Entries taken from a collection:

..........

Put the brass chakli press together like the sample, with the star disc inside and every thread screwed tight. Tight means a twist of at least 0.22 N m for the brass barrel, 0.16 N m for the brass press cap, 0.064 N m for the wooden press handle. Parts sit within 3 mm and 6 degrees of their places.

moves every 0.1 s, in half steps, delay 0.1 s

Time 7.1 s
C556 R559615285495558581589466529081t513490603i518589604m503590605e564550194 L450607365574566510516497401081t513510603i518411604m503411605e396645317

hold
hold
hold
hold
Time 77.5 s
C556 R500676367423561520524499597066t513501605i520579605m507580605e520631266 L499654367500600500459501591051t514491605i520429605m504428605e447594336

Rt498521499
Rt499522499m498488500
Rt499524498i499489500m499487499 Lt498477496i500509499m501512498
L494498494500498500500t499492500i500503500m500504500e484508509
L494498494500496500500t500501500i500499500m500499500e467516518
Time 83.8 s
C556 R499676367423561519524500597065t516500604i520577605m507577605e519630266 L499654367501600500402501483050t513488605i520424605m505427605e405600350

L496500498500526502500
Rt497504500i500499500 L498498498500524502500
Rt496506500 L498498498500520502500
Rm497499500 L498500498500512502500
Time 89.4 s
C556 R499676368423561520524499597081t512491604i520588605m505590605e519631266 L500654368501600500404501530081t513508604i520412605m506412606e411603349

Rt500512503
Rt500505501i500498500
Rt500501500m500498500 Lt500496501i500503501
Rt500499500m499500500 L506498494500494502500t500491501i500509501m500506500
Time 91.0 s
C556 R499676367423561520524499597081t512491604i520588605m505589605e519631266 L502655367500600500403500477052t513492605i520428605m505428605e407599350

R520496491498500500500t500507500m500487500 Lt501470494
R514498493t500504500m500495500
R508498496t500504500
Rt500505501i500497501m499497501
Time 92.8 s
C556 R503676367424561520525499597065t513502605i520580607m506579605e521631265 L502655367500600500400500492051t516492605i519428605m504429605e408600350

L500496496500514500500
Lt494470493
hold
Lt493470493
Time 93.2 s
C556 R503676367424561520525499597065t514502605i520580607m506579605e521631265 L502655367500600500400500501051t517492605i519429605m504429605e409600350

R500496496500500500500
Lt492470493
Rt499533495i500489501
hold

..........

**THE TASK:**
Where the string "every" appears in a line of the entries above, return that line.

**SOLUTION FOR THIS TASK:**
Put the brass chakli press together like the sample, with the star disc inside and every thread screwed tight. Tight means a twist of at least 0.22 N m for the brass barrel, 0.16 N m for the brass press cap, 0.064 N m for the wooden press handle. Parts sit within 3 mm and 6 degrees of their places.
moves every 0.1 s, in half steps, delay 0.1 s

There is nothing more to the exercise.